On Wed, Oct 24, 2007 at 04:27:52PM -0600, Grant Likely wrote:
> On 10/24/07, Matt Mackall <mpm@selenic.com> wrote:
> > On Wed, Oct 24, 2007 at 03:42:16PM -0500, Matt Mackall wrote:
> > > On Wed, Oct 24, 2007 at 02:28:14PM -0600, Grant Likely wrote:
> > > > On 10/24/07, Matt Mackall <mpm@selenic.com> wrote:
> > > > > I'm trying to debug a trivial statically-linked hello world program on
> > > > > a Xilinx PPC 405 and I'm seeing the following behavior:
> > > > >
> > > > <snip>
> > > > >
> > > > > Any suggestions?
> > > >
> > > > http://thread.gmane.org/gmane.linux.ports.ppc.embedded/11202
> > > >
> > > > I was fighting with a similar problem almost 2 years ago.  Looks like
> > > > it might be related.  At some point the problem seemed to go away and
> > > > I determined what the root cause was.  :-(
> > > >
> > > > I haven't been using gdb lately, so I don't know if it's the same
> > > > problem.  Nobody I had talked to had seen the issue on other 405
> > > > platforms.  It could very well be something virtex-specific.
> > >
> > > Could be the same problem, but I'm seeing only your symptom 3 so far.
> > >
> > > I've tried throwing some larger hammers at the problem. Flushing all
> > > of the dcache and icache (flush_dcache_all and
> > > flush_instruction_cache) isn't helping. But printk(".") does!
> >
> > Well there was one remaining cache - the TLB. This patch seems to make
> > things work, but don't ask me why:
> >
> > --- include/asm-ppc/cacheflush.h        (revision 10439)

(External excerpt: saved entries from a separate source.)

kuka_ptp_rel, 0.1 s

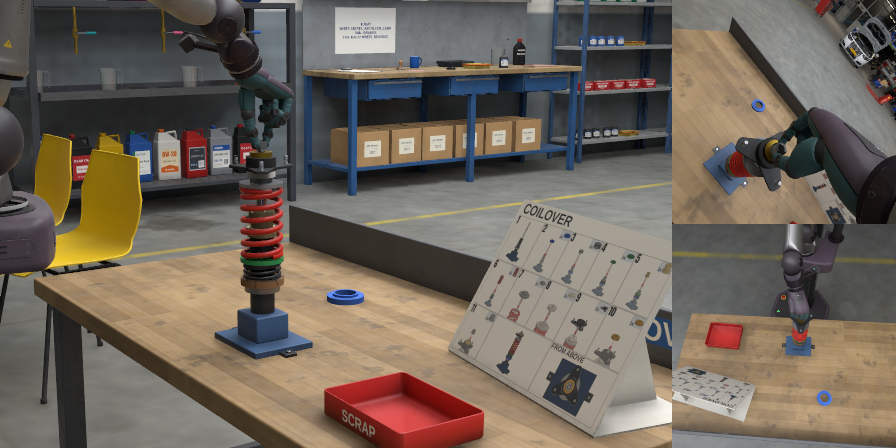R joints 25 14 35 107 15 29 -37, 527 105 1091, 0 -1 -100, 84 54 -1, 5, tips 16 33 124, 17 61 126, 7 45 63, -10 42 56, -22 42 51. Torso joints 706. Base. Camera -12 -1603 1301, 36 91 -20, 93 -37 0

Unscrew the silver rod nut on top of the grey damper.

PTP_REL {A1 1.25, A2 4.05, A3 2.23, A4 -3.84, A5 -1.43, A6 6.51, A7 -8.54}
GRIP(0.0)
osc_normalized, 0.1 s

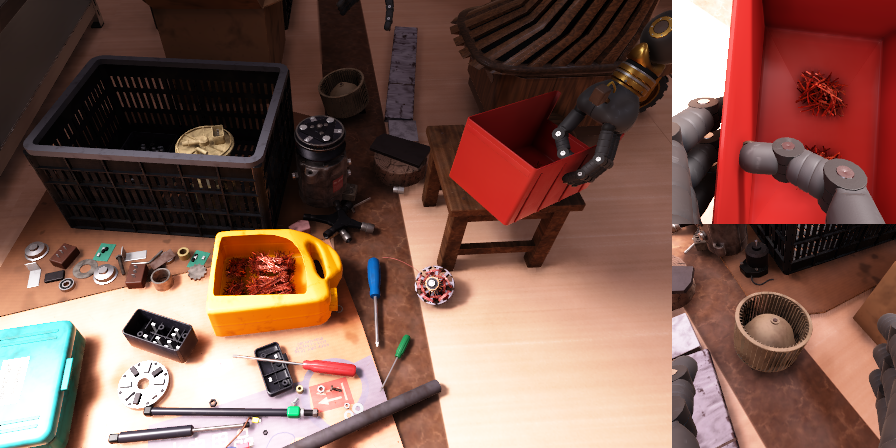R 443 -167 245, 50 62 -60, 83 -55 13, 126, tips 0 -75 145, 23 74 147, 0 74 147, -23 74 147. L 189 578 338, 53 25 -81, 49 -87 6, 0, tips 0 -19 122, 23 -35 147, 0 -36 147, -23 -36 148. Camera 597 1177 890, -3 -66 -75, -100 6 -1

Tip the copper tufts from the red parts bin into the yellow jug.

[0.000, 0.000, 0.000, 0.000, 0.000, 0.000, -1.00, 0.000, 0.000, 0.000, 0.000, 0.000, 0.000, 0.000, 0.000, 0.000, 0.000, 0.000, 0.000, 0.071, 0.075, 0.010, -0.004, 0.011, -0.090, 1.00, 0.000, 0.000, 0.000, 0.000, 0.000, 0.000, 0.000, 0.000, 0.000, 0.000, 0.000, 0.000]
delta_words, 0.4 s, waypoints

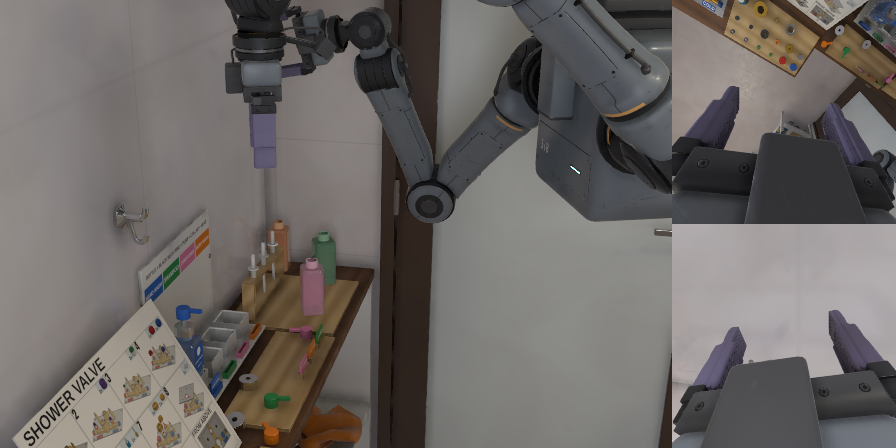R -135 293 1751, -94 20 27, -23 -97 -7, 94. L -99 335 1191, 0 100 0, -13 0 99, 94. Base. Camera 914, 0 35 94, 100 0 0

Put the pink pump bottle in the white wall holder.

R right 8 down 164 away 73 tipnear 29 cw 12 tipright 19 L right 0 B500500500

> > +++ include/asm-ppc/cacheflush.h        (working copy)
> > @@ -11,6 +11,7 @@
> >  #define _PPC_CACHEFLUSH_H
> >
> >  #include <linux/mm.h>
> > +#include <asm/tlbflush.h>
> >
> >  /*
> >   * No cache flushing is required when address mappings are
> > @@ -35,10 +36,23 @@
> >  extern void flush_icache_user_range(struct vm_area_struct *vma,
> >                 struct page *page, unsigned long addr, int len);
> >
> >  #define copy_to_user_page(vma, page, vaddr, dst, src, len) \
> >  do { memcpy(dst, src, len); \
> >       flush_icache_user_range(vma, page, vaddr, len); \
> > +     _tlbia(); \
> >  } while (0)
> 
> Hmmm; thinking out loud here...
> 
> - so tlbia invalidates all TLB entries
> - When gdb inserts a breakpoint the .text pages are marked as read
> only, so the kernel does a copy on write so that gdb can modify the
> instruction.  The kernel also updates the page tables so that the test
> process now uses the new page.
> - This means that there are now 2 pages for that one section of
> executable code; the original and the one with the breakpoint.
> - However, the program is still in memory, and there is probably
> already a TLB entry pointing to the original page for that range of
> addresses.
> 
> Could it be that the kernel page tables are getting updated to the new
> page; but active set of TLB entries is not getting updated?
> 
> If so, then printk(".") probably solves the problem simply because it
> touches enough pages in its execution path that the old TLB entry gets
> overwritten?  There are only 64 TLB entries afterall.
> 
> Thoughts?

Not completely implausible, but a) why isn't this seen on basically
every machine with software TLB? b) why does -local- GDB, which is
presumably doing much less work than gdbserver + network stack, not fail?

-- 
Mathematics is the supreme nostalgia of our time.